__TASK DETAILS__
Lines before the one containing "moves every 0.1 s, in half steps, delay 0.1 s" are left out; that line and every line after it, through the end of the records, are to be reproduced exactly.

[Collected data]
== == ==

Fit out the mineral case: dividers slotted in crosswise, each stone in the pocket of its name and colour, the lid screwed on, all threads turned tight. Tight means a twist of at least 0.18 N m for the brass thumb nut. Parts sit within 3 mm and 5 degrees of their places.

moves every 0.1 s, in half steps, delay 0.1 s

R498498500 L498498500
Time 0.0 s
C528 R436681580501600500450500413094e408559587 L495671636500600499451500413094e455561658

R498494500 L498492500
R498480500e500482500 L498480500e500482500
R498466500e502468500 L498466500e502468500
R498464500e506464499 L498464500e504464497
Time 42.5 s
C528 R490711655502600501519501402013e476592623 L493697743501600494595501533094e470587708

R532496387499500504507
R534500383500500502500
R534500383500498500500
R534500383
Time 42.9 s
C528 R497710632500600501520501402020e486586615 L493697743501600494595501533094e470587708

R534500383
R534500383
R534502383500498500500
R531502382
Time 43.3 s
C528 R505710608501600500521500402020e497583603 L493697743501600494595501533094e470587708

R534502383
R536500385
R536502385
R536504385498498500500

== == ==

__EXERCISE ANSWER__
moves every 0.1 s, in half steps, delay 0.1 s

R498498500 L498498500
Time 0.0 s
C528 R436681580501600500450500413094e408559587 L495671636500600499451500413094e455561658

R498494500 L498492500
R498480500e500482500 L498480500e500482500
R498466500e502468500 L498466500e502468500
R498464500e506464499 L498464500e504464497
Time 42.5 s
C528 R490711655502600501519501402013e476592623 L493697743501600494595501533094e470587708

R532496387499500504507
R534500383500500502500
R534500383500498500500
R534500383
Time 42.9 s
C528 R497710632500600501520501402020e486586615 L493697743501600494595501533094e470587708

R534500383
R534500383
R534502383500498500500
R531502382
Time 43.3 s
C528 R505710608501600500521500402020e497583603 L493697743501600494595501533094e470587708

R534502383
R536500385
R536502385
R536504385498498500500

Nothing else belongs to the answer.